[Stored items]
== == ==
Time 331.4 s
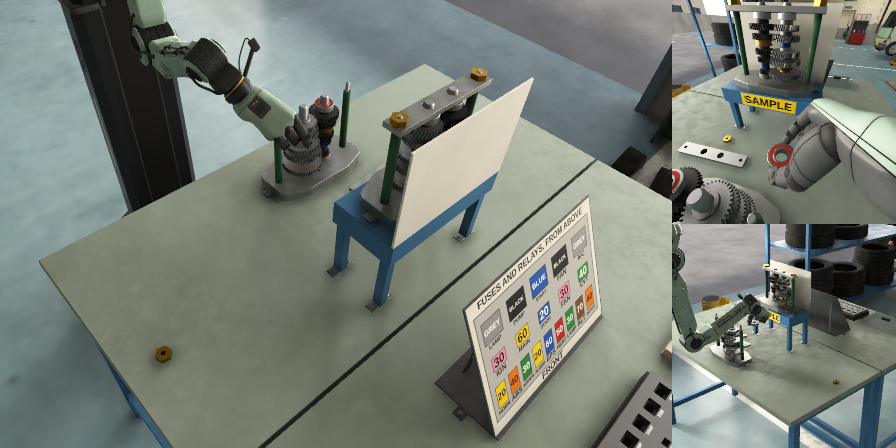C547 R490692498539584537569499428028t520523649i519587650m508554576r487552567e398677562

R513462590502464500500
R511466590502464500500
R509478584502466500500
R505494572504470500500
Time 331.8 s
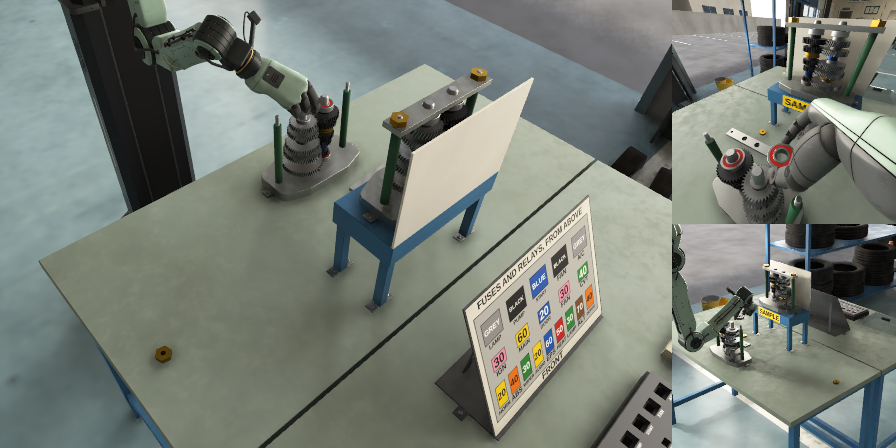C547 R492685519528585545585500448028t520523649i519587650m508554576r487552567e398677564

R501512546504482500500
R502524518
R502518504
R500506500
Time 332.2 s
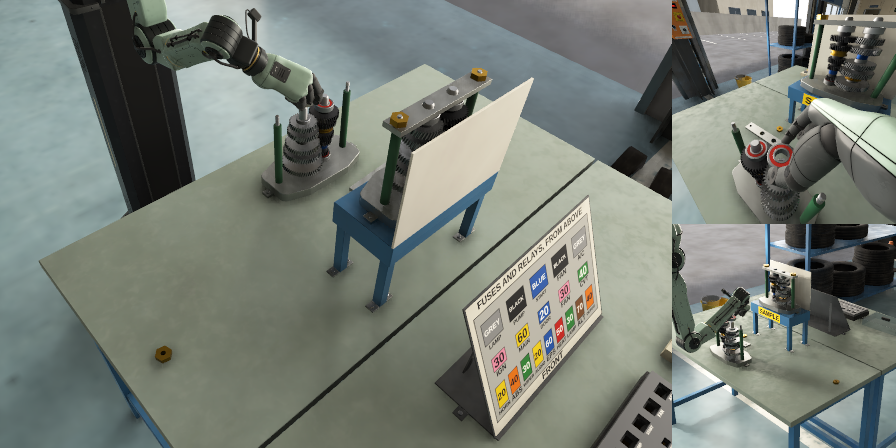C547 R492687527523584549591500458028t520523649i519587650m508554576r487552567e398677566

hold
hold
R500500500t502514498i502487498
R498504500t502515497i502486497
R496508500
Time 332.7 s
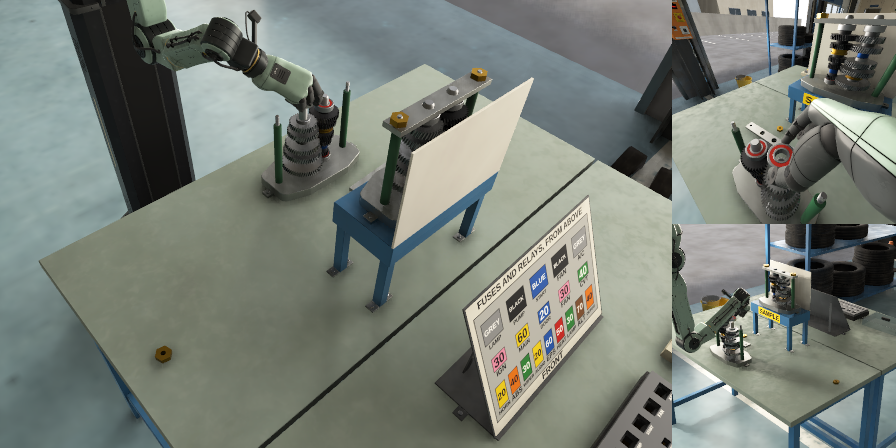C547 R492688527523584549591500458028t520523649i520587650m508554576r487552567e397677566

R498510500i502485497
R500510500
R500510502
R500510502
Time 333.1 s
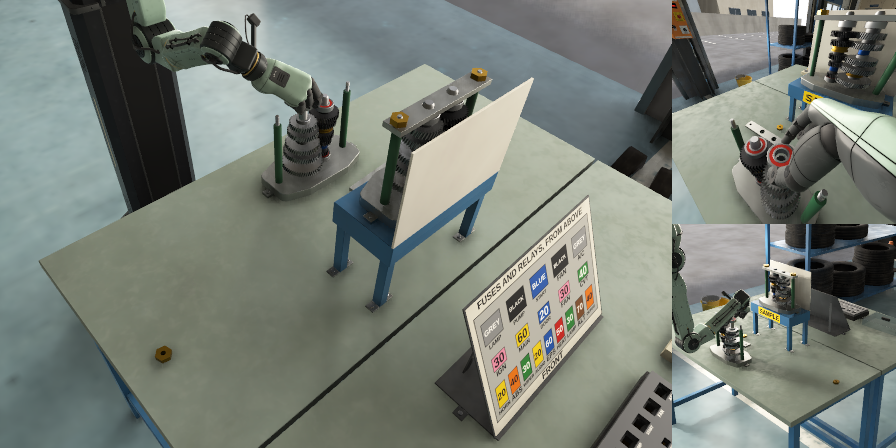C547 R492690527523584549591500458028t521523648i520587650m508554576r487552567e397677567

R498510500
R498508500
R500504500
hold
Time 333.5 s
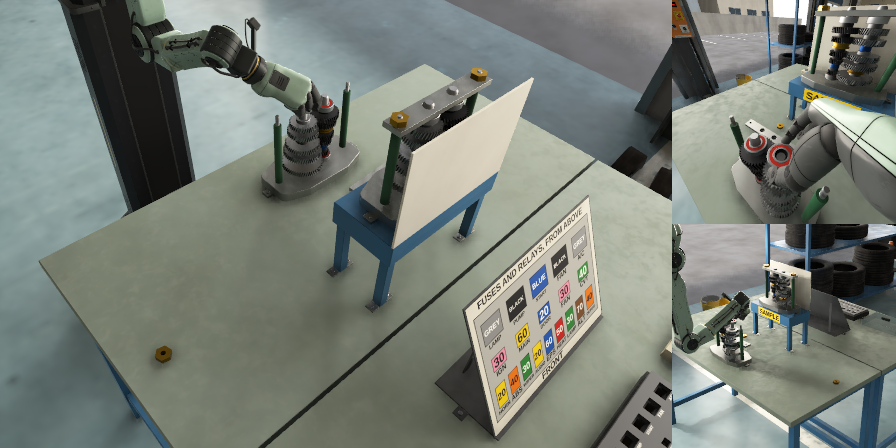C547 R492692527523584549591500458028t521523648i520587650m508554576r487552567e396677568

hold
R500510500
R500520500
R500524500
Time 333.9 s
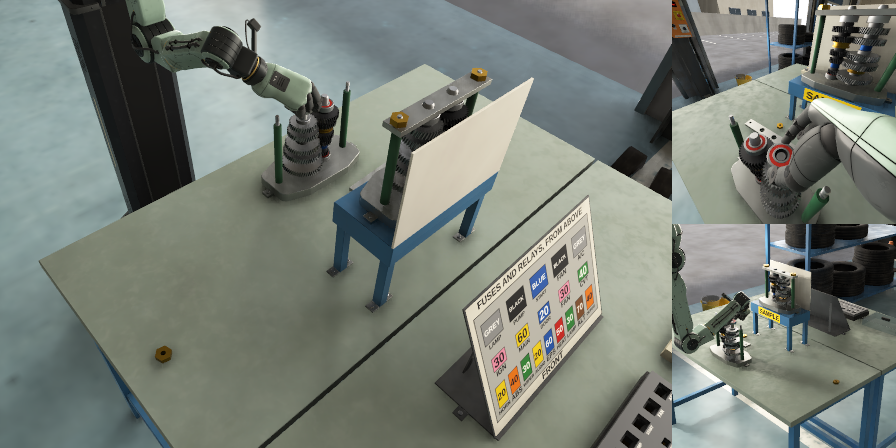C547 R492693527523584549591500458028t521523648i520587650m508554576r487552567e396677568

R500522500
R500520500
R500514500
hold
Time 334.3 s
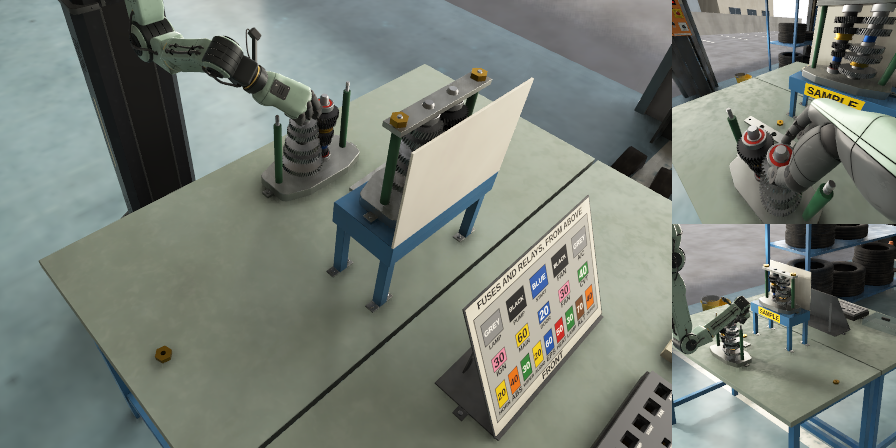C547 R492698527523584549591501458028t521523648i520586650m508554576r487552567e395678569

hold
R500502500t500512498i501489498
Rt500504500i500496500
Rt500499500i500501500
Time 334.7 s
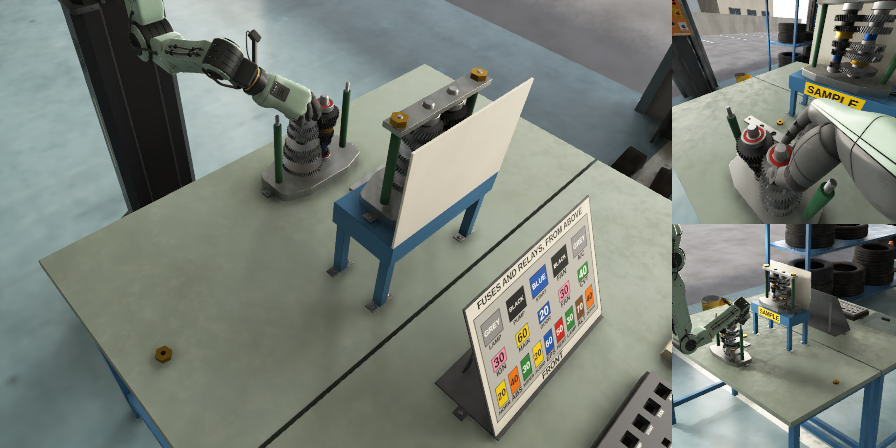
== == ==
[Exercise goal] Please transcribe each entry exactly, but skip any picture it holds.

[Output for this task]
Time 331.4 s
C547 R490692498539584537569499428028t520523649i519587650m508554576r487552567e398677562

R513462590502464500500
R511466590502464500500
R509478584502466500500
R505494572504470500500
Time 331.8 s
C547 R492685519528585545585500448028t520523649i519587650m508554576r487552567e398677564

R501512546504482500500
R502524518
R502518504
R500506500
Time 332.2 s
C547 R492687527523584549591500458028t520523649i519587650m508554576r487552567e398677566

hold
hold
R500500500t502514498i502487498
R498504500t502515497i502486497
R496508500
Time 332.7 s
C547 R492688527523584549591500458028t520523649i520587650m508554576r487552567e397677566

R498510500i502485497
R500510500
R500510502
R500510502
Time 333.1 s
C547 R492690527523584549591500458028t521523648i520587650m508554576r487552567e397677567

R498510500
R498508500
R500504500
hold
Time 333.5 s
C547 R492692527523584549591500458028t521523648i520587650m508554576r487552567e396677568

hold
R500510500
R500520500
R500524500
Time 333.9 s
C547 R492693527523584549591500458028t521523648i520587650m508554576r487552567e396677568

R500522500
R500520500
R500514500
hold
Time 334.3 s
C547 R492698527523584549591501458028t521523648i520586650m508554576r487552567e395678569

hold
R500502500t500512498i501489498
Rt500504500i500496500
Rt500499500i500501500
Time 334.7 s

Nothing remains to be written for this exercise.